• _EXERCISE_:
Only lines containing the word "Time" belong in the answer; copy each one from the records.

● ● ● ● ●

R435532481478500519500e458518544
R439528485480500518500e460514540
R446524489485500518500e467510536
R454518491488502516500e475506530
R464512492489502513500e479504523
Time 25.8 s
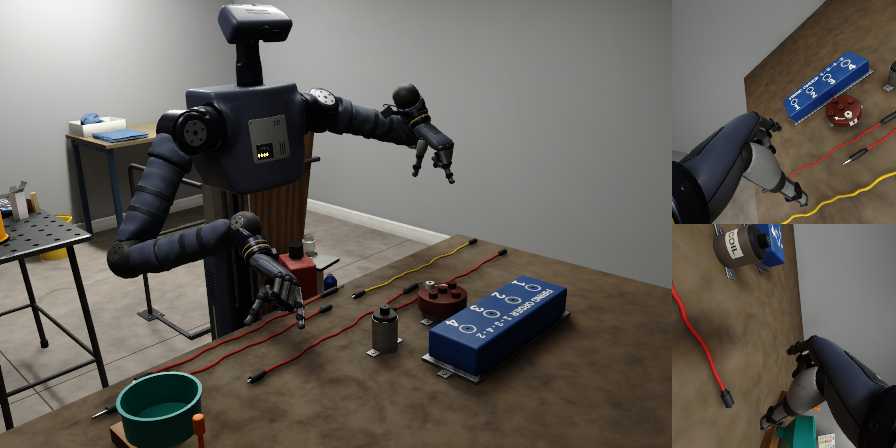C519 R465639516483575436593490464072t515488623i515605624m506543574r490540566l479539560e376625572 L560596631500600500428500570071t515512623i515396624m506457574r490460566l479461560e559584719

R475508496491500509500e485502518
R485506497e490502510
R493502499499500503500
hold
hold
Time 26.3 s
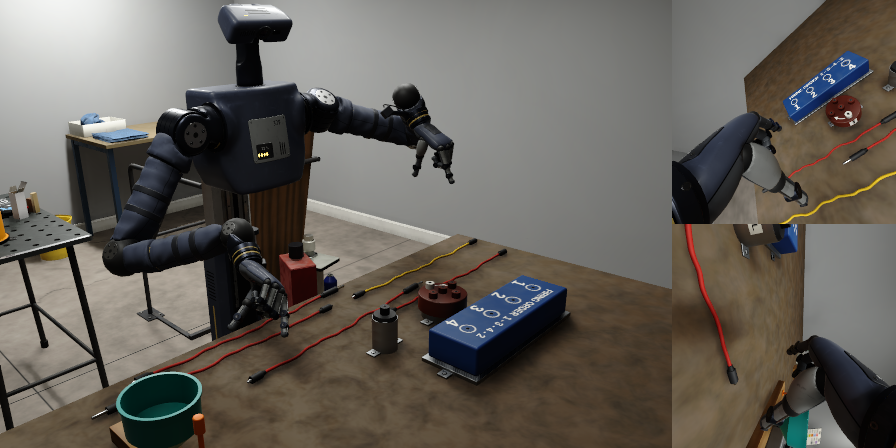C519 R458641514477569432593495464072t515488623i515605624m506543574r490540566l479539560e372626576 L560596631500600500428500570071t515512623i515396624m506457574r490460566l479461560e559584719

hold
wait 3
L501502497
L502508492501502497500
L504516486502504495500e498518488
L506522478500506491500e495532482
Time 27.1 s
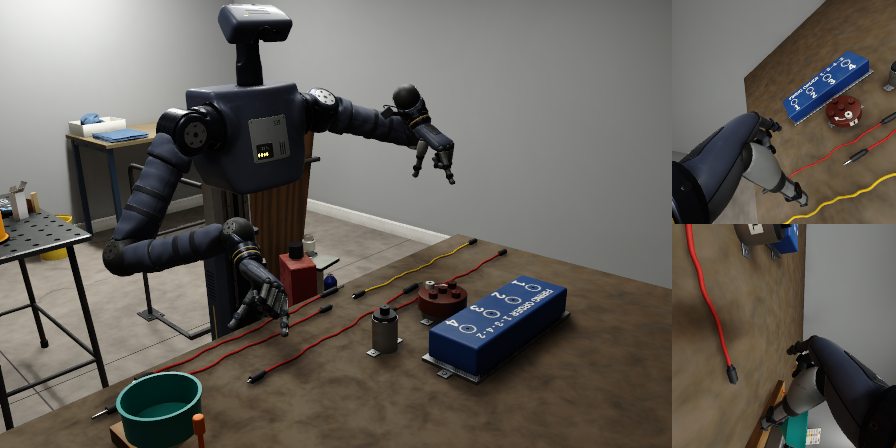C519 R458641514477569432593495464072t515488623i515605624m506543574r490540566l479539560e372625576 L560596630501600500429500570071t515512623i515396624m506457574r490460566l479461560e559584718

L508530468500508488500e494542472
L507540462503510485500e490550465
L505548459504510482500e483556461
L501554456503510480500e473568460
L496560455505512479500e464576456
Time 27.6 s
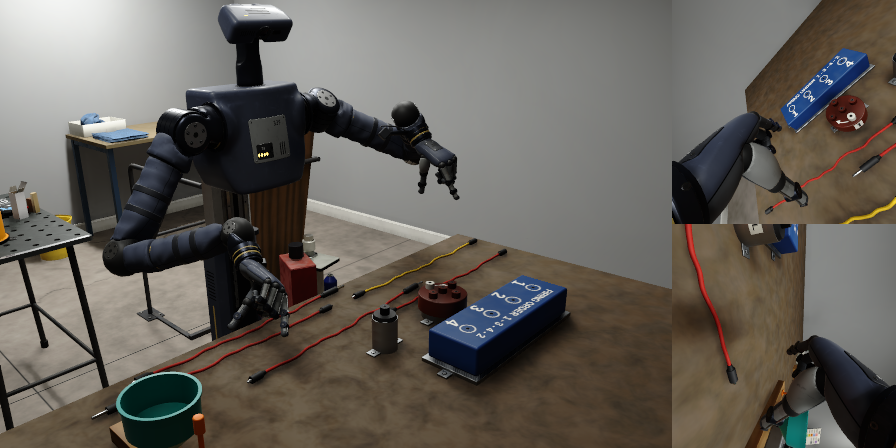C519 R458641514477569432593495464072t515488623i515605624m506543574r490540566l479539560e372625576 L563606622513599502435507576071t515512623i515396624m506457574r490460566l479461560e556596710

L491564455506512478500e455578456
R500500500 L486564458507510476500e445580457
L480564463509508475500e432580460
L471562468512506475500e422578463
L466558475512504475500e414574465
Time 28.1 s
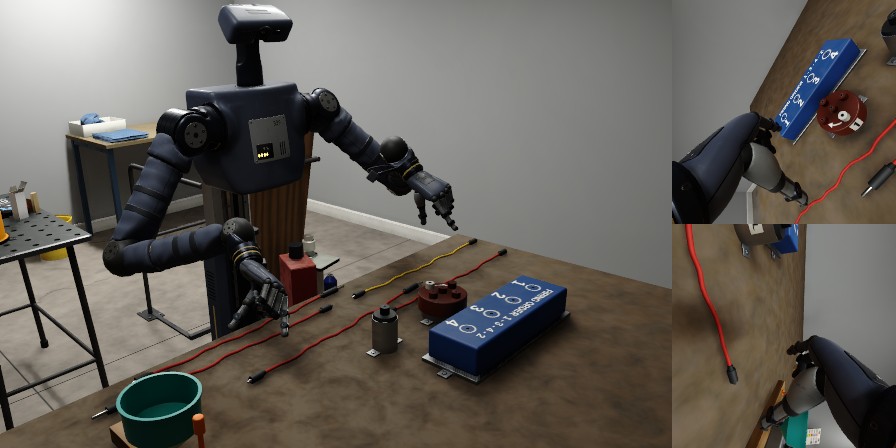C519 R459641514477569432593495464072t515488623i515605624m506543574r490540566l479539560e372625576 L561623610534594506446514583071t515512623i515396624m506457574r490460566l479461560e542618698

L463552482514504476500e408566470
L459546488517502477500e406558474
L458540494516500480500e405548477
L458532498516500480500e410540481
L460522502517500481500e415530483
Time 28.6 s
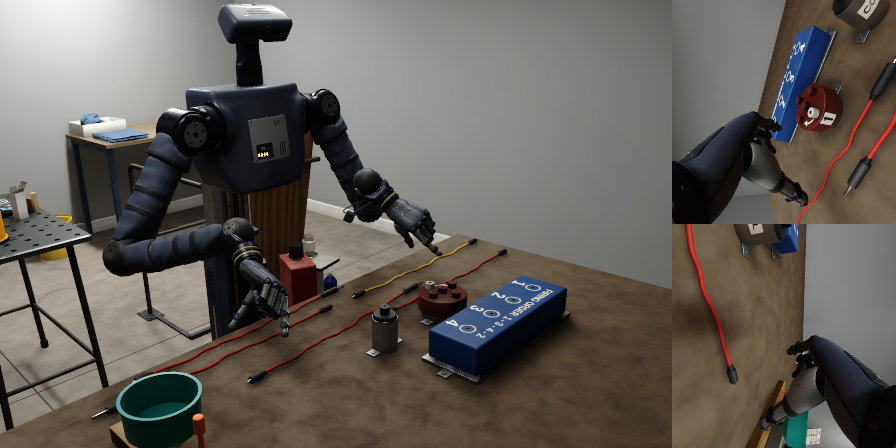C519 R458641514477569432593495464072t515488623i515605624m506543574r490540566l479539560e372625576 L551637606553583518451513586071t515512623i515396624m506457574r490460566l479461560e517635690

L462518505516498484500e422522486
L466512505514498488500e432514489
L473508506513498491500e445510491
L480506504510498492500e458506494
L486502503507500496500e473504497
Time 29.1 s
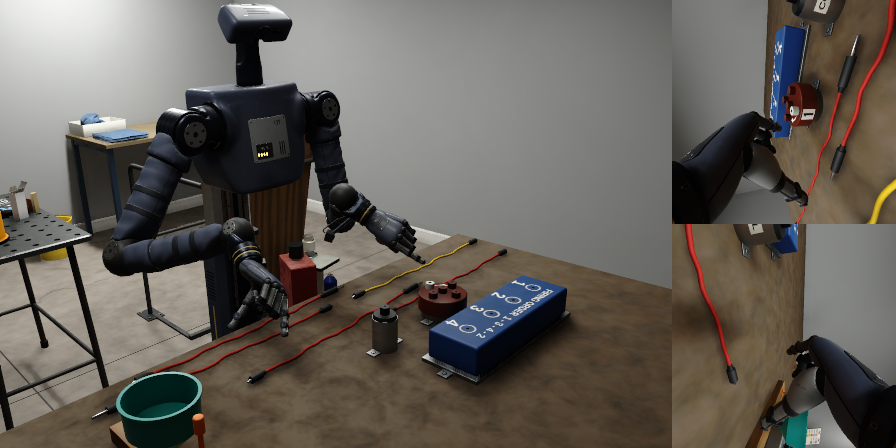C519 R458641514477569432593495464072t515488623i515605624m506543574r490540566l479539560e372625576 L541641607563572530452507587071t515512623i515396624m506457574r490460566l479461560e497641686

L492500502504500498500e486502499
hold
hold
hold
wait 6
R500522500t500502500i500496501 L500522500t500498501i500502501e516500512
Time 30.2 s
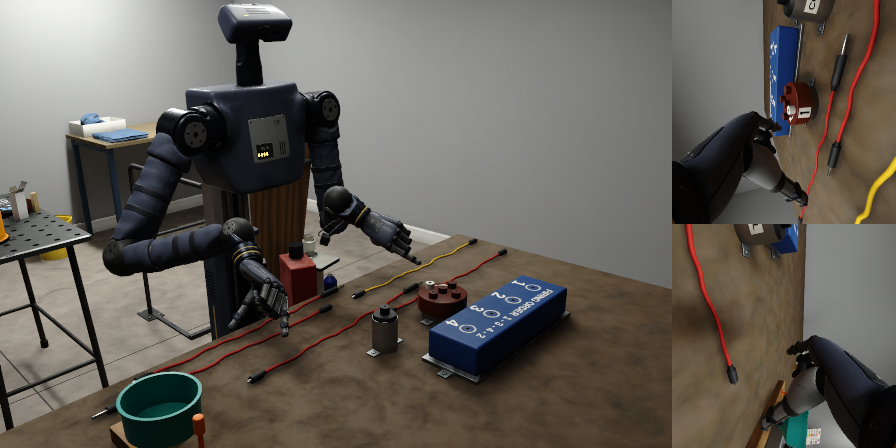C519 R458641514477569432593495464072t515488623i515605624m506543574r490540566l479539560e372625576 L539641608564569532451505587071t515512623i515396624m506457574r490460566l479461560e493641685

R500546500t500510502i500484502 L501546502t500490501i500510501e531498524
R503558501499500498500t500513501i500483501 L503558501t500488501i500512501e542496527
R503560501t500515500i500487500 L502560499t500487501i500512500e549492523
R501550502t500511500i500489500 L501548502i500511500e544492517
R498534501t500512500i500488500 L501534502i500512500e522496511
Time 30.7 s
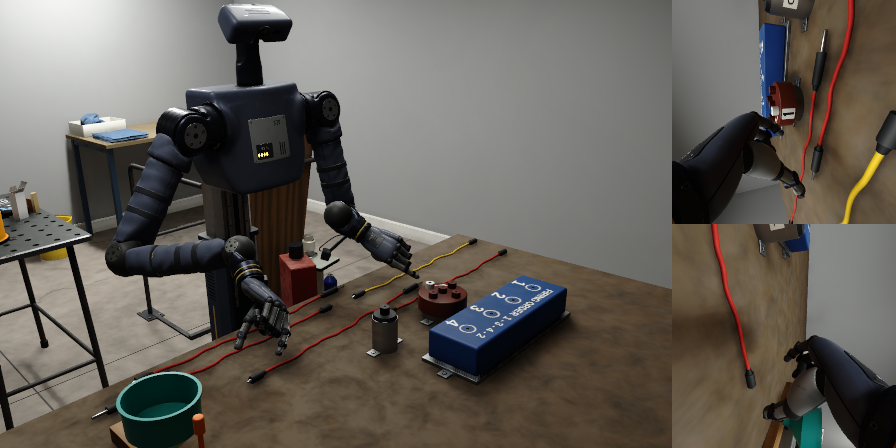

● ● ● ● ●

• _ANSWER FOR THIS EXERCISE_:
Time 25.8 s
Time 26.3 s
Time 27.1 s
Time 27.6 s
Time 28.1 s
Time 28.6 s
Time 29.1 s
Time 30.2 s
Time 30.7 s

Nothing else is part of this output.